100 Replies to “Film Noir Portrait Shoot: Take and Make Great Photography with Gavin Hoey”

  1. I've been looking for that directional grid for the Evolv 200, but I'm not seeing it anywhere. Any idea where that can be found?

  2. Amazing! It's make fun to see how much enthusiasm you have at your work, thank you. I love noir films with the actors Humphrey Bogart or Edward G. Robinson. A special thanks for your light setup. I didn't knew how easy to create a noir style picture. With best greetings from Germany.

  3. What an inspiration! I bought the blinds and acrylic panel and did my own film noir photo using your demonstration. Wonderful to see how you do so many things in a small space.

  4. It's weird seeing this done with flash. I love old film noir movies.

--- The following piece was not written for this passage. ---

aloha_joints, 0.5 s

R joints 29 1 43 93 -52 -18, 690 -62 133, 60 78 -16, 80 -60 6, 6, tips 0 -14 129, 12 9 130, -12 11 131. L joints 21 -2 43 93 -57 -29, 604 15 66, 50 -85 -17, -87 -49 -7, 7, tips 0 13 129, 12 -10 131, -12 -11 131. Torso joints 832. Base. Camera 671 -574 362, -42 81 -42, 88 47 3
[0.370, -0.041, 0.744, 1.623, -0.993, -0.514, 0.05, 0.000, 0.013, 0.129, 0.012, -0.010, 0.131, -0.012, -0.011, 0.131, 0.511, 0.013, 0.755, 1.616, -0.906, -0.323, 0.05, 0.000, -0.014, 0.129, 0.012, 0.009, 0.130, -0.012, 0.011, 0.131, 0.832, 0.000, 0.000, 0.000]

This makes me wonder how much the cinematographers saw these dramatic effects live through the lens as they were filming and how much of it was their deep knowledge of how film reinterperates what we see with the naked eye.

  5. You've earned a subscriber, Gavin. Very well done! There's a great deal of inspiration in your work and I appreciate it very much!

  6. The first time I heard your voice, I found it pretty annoying. Now, when I hear your voice, I put all my attention on the video, cause I know I gona learn a lot, get lots of good ideas, in a minimum of time. You are really good. Probably one of the best.

  7. Hey Gavin. Love your Adorama TV videos. I also have a small home studio so I am inspired by your work. I recently reconstructed your Film Noir Detective image adding a fake cigarette to it. I just felt the style of image required it.
    Keep up the good work and keep the videos coming. – The White Opal Photography & The White Opal Studio on FaceBook

  8. Magic – never seizes to amaze me how some basic lighting, workmanship and creativity can produce wonderful results. Of course the model part of the magic happening here! Thanks for the inspiration, time to dust off my strobes again.

  9. This rocked! Thank you for all of the tips – as it will set me up for more tips on my next vintage photo shoot. SUPER impressed by the thorough details of all that you shared from camera settings, the plexiglass, the props, and Light Room details. Appreciate this!

  10. Grande Gavin!!Imparo molto dai tuoi video sempre originali.Amo il b/w e questo genere di scatti/ritratto mi piacciono moltissimo!

  11. so Much Win! Epic! I always learn a lot with Gavin Hoey every minute counts no fluff. Great overall Noir effect without a window! Nice touch on the water rain droplets on the window. And I didn't even know about Adjust Brush and tne BW settings. Thank You!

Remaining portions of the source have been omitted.